Kirill A. Shutemov Sept. 17, 2011, 6:11 p.m. UTC | #1
On Wed, Sep 14, 2011 at 10:46:12PM -0300, Glauber Costa wrote:
> +int tcp_init_cgroup_fill(struct proto *prot, struct cgroup *cgrp,
> +			 struct cgroup_subsys *ss)
> +{
> +	prot->enter_memory_pressure	= tcp_enter_memory_pressure;
> +	prot->memory_allocated		= memory_allocated_tcp;
> +	prot->prot_mem			= tcp_sysctl_mem;
> +	prot->sockets_allocated		= sockets_allocated_tcp;
> +	prot->memory_pressure		= memory_pressure_tcp;

No fancy formatting, please.
Cyrill Gorcunov Sept. 17, 2011, 6:33 p.m. UTC | #2
On Sat, Sep 17, 2011 at 09:11:32PM +0300, Kirill A. Shutemov wrote:
> On Wed, Sep 14, 2011 at 10:46:12PM -0300, Glauber Costa wrote:
> > +int tcp_init_cgroup_fill(struct proto *prot, struct cgroup *cgrp,
> > +			 struct cgroup_subsys *ss)
> > +{
> > +	prot->enter_memory_pressure	= tcp_enter_memory_pressure;
> > +	prot->memory_allocated		= memory_allocated_tcp;
> > +	prot->prot_mem			= tcp_sysctl_mem;
> > +	prot->sockets_allocated		= sockets_allocated_tcp;
> > +	prot->memory_pressure		= memory_pressure_tcp;
> 
> No fancy formatting, please.
> 

What's wrong with having fancy formatting?
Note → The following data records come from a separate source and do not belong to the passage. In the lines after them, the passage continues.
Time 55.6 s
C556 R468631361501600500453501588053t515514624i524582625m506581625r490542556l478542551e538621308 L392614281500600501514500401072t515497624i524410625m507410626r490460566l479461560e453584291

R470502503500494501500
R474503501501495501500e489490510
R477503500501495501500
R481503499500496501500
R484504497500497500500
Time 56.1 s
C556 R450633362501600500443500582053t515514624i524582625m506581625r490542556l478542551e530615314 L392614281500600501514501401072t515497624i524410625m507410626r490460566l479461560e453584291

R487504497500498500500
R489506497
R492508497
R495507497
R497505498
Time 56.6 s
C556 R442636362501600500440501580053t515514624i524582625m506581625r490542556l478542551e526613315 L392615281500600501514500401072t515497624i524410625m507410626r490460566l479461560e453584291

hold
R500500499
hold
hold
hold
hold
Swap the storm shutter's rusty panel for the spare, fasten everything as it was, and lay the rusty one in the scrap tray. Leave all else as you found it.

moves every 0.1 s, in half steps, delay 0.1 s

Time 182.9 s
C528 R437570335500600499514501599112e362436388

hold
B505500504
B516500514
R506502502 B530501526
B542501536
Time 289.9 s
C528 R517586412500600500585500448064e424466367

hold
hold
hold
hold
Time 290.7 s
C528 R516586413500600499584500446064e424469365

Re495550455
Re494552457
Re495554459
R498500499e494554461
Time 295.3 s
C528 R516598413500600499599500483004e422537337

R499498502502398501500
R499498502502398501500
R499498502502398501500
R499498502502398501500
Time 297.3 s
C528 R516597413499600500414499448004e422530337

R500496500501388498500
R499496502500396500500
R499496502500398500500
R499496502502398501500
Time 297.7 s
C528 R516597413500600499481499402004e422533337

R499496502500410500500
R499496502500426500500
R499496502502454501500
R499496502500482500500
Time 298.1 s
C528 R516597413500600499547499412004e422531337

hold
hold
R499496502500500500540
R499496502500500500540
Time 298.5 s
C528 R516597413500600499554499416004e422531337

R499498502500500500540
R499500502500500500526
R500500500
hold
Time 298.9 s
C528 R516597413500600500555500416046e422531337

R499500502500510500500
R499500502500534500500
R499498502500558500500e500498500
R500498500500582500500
It's indeed easier to read
when members are assigned this way. It's always up to maintainer to
choose what he prefers, but I see nothing wrong in such style (if only it
doesn't break the style of the whole file).

	Cyrill
--
To unsubscribe from this list: send the line "unsubscribe netdev" in
the body of a message to majordomo@vger.kernel.org
More majordomo info at  http://vger.kernel.org/majordomo-info.html
Glauber Costa Sept. 18, 2011, 3:32 a.m. UTC | #3
On 09/17/2011 03:33 PM, Cyrill Gorcunov wrote:
> On Sat, Sep 17, 2011 at 09:11:32PM +0300, Kirill A. Shutemov wrote:
>> On Wed, Sep 14, 2011 at 10:46:12PM -0300, Glauber Costa wrote:
>>> +int tcp_init_cgroup_fill(struct proto *prot, struct cgroup *cgrp,
>>> +			 struct cgroup_subsys *ss)
>>> +{
>>> +	prot->enter_memory_pressure	= tcp_enter_memory_pressure;
>>> +	prot->memory_allocated		= memory_allocated_tcp;
>>> +	prot->prot_mem			= tcp_sysctl_mem;
>>> +	prot->sockets_allocated		= sockets_allocated_tcp;
>>> +	prot->memory_pressure		= memory_pressure_tcp;
>>
>> No fancy formatting, please.
>>
>
> What's wrong with having fancy formatting? It's indeed easier to read
> when members are assigned this way. It's always up to maintainer to
> choose what he prefers, but I see nothing wrong in such style (if only it
> doesn't break the style of the whole file).
>
> 	Cyrill


I am in agreement with Cyrill, but I really, really don't care...
--
To unsubscribe from this list: send the line "unsubscribe netdev" in
the body of a message to majordomo@vger.kernel.org
More majordomo info at  http://vger.kernel.org/majordomo-info.html
Kirill A. Shutemov Sept. 18, 2011, 6:58 p.m. UTC | #4
On Sat, Sep 17, 2011 at 10:33:58PM +0400, Cyrill Gorcunov wrote:
> On Sat, Sep 17, 2011 at 09:11:32PM +0300, Kirill A. Shutemov wrote:
> > On Wed, Sep 14, 2011 at 10:46:12PM -0300, Glauber Costa wrote:
> > > +int tcp_init_cgroup_fill(struct proto *prot, struct cgroup *cgrp,
> > > +			 struct cgroup_subsys *ss)
> > > +{
> > > +	prot->enter_memory_pressure	= tcp_enter_memory_pressure;
> > > +	prot->memory_allocated		= memory_allocated_tcp;
> > > +	prot->prot_mem			= tcp_sysctl_mem;
> > > +	prot->sockets_allocated		= sockets_allocated_tcp;
> > > +	prot->memory_pressure		= memory_pressure_tcp;
> > 
> > No fancy formatting, please.
> > 
> 
> What's wrong with having fancy formatting? It's indeed easier to read
> when members are assigned this way. It's always up to maintainer to
> choose what he prefers, but I see nothing wrong in such style (if only it
> doesn't break the style of the whole file).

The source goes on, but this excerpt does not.